Я хотел, чтоб она была мне верна как офицер своему другу офицеру. Такая у меня к ней была молодая ревность и дружба. Я носил её джинсы, я был её сверстником-братишкой, там многое было замешано на безумной моей к ней дружбе. Я ею гордился, как более грубоватый братишка попроще может гордиться своим красивым, хрупким, элегантным братом. Её красота была нашей, её сигареты, мне и курить не надо было. То, что мы зверски ебались, для меня было не главным, возможно для неё главным. А я ценил больше её дружбу, её, куда более жизненно изощрённой, со мной, более невинным, не светским. Она была светским, искушённым братишкой, она учила меня манерам, есть с ножом и вилкой, среди прочего, я учился у неё радостно. Когда в Нью-Йорке это случилось, разрыв, произошло с декабря по февраль, я прежде всего забавного, очаровательного, причудливого брата потерял. Это было очень больно. Брат больше не считал меня родным, отказался, гад. Я так ведь любил с братаном напиваться. Как хорошо мы вместе с ней бухали, в одном ритме, два братишки-офицера. Офицеры тут мелькают недаром, мы оба ведь – офицерские дети. И что-то офицерское в нас было, дополнительно связывающее.

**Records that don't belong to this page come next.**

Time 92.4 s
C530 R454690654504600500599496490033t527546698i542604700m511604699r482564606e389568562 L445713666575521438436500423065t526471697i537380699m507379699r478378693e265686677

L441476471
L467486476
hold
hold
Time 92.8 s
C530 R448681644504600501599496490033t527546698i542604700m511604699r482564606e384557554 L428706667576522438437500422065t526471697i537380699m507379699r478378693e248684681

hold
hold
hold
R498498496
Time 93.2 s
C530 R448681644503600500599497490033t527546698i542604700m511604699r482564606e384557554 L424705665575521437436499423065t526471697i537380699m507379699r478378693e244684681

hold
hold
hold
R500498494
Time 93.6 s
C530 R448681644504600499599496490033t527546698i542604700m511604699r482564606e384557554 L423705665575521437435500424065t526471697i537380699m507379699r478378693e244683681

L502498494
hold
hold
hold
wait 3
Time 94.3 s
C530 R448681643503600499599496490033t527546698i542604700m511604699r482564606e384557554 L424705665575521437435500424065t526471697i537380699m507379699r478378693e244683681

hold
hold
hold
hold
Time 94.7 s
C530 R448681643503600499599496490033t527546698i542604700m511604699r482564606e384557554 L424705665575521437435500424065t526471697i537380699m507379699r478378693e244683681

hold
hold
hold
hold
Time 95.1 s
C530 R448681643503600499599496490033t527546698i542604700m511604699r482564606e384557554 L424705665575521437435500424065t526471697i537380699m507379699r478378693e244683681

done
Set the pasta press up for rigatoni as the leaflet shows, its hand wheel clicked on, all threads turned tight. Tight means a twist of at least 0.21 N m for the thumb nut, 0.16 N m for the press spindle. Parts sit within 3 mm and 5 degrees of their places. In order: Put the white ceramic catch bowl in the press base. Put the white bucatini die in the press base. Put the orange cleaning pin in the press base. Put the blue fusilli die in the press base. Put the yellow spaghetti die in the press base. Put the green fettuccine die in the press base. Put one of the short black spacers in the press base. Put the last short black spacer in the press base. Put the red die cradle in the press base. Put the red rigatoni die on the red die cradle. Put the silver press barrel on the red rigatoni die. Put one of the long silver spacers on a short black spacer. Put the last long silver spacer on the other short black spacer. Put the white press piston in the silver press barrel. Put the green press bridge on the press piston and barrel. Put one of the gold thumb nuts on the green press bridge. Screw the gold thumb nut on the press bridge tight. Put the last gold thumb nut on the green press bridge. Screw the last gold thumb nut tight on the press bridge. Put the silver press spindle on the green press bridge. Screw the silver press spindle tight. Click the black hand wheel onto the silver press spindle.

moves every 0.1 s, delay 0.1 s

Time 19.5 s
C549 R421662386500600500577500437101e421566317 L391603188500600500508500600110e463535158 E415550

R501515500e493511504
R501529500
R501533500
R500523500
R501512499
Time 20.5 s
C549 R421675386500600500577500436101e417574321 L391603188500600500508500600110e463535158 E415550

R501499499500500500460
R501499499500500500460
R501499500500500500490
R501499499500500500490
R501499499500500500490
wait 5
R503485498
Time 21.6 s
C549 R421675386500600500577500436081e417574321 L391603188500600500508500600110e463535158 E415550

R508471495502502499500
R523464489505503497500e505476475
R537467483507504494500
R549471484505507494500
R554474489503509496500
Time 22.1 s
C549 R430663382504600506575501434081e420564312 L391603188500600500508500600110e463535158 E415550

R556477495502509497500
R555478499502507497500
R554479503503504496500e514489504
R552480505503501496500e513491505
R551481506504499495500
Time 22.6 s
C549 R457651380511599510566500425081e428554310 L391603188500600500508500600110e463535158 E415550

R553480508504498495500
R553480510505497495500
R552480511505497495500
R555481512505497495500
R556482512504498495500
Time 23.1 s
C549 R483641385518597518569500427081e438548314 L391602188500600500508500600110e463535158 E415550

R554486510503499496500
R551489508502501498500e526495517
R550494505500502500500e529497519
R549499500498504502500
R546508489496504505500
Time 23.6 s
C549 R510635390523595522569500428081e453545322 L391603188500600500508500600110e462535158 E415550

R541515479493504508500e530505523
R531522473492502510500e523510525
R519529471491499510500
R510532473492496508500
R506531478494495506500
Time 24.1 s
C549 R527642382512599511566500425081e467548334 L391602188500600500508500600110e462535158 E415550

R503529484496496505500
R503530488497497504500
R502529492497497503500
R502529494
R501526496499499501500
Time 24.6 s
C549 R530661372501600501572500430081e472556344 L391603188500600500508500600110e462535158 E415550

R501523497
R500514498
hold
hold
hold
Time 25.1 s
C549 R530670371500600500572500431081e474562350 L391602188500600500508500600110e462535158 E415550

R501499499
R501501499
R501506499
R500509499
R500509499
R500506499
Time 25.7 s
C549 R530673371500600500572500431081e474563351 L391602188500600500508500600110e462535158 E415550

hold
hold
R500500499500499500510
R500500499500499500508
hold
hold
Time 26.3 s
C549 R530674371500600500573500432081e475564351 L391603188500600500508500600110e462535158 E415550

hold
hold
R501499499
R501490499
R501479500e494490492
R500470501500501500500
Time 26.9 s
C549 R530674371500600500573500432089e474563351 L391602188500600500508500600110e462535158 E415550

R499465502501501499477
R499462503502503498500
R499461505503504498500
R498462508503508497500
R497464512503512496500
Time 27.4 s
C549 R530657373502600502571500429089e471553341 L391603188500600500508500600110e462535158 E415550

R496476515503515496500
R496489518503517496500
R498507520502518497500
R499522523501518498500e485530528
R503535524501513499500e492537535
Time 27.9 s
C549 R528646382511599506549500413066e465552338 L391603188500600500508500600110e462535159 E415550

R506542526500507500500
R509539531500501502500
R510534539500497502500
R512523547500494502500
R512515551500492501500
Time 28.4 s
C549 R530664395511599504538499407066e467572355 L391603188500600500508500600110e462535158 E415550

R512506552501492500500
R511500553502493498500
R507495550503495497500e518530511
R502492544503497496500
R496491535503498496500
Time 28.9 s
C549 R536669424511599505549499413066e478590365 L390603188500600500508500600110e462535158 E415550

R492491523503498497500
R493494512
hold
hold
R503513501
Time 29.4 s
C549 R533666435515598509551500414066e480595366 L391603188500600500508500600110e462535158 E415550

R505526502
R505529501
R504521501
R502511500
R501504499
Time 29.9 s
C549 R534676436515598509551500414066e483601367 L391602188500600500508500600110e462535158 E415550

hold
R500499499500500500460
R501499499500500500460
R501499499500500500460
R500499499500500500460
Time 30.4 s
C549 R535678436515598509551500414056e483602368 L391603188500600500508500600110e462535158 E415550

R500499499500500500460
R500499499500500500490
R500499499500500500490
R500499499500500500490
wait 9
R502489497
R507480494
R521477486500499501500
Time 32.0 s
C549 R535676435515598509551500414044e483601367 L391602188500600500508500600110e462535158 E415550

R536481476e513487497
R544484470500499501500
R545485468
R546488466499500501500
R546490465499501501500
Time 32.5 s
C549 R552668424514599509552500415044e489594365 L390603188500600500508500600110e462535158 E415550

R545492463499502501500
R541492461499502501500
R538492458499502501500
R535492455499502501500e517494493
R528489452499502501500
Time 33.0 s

Разногласия были с самого начала такие. Я пришёл к ней из контр-культуры, из среды буйной и талантливой, собравшейся в Москву из всей страны. Она жила среди богемы, но богатой, официальной, хотя и фрондерской. Художники Збарский, Мессерер, актёры Галина Волчек, Кваша, Каневский, дирижёр Макс Шостакович, поэт-песенник Наум Олев и им подобные окружали эту девчонку лет с семнадцати. Добавьте сюда богатого лысого мужа, удовлетворявшего все её желания. У нас были классовые противоречия. Мы их сглаживали моим членом и стихами, моими и её. Однако мы с ней часто схлёстывались в споре: чья среда более подлинна и талантлива. Я доказывал, что моя, и только моя. Я оказался тотально прав: из контр-культуры вышли революционер-диссидент Буковский, два мощнейших «чувака», как говаривал Бродский, оба факты общемировой культуры – это я и Бродский, десяток ребят помельче, но значительных творцов, художники Зверев, Кабаков, Яковлев… В дальнейшем этот небольшой, как тогда казалось, разнобой во вкусах вылился в трагедию для неё. Её небольшой творческий импульс иссяк, молодость, растянувшаяся лет до сорока, всё же прошла. Её в сущности буржуазные предпочтения привели её к буржузно-мещанскому мировоззрению и образу жизни, пусть она и контесса. Она не понимает современности, и напыщенная, старомодная, в длиннополой шубе приезжает в Москву, где посещает своих полинявших заслуженных знакомых и участвует в посиделках бывших людей. Где ей понять страсть политики, Национал-Большевистскую Партию, её пацанов, девочек, атрибутику, цели, тюремные заключения. Она от меня на световые годы позади. Всё, что ей осталось – коллекционировать прошлое и ходить на похороны забытых знаменитостей. Надо было, братишка Елена, держаться меня. Судьба твоя была бы фантастической!
Наташей я тоже по-братски гордился. Мне нравилась её хмурая красота, её скандальный нрав. Я был без ума от её простой, наглой вульгарности питерской центровой девочки. Я сознавал, в каких-то житейских вещах, в искусстве взглядов, например, её превосходство надо мной. Она умела подавать такие сигналы! В женско-мужских хищных играх она была подла и извращённа. Я не был ни подл, ни извращён. Наташа сразу стала играть со мной в женские хищные игры. Она оказалась интуитивна, но не умна, и потому с первых дней нашей жизни в Париже обиделась на моё отношение друга и братишки. Наташа вообще мужчине другом быть не хотела и не могла. (Ирония судьбы: теперь она служит нянькой бородатому младенцу-наркоману. В наказание). Тем более братом. Она хотела обожания и прощения всех её подлостей. А я хотел от этого пола братских кровных отношений. А что ещё выражает рефрен в романе «Это я, Эдичка»: «вместе, блядями, проститутками, но вместе…»? Так я анализирую себя сейчас, в те годы я это лишь чувствовал иногда.
Короче, я искал в них братишек, чтоб безоглядно доверять, чтоб спина к спине рубиться против мира, а они хотели быть подлыми стервами, ходить к врагу, туда и обратно. К тому времени, когда я достиг Лизы, мой опыт жизни с женщинами переделал меня. Я уже не искал от них братской верности. Я хотел нежную женщину и собирался закрывать глаза на её маленькие слабости. Лиза тоже была заведомо классово чуждой. Сейчас бы я выбрал свою, нашу партийную девочку. Но то шёл 1995 год, партия только создавалась.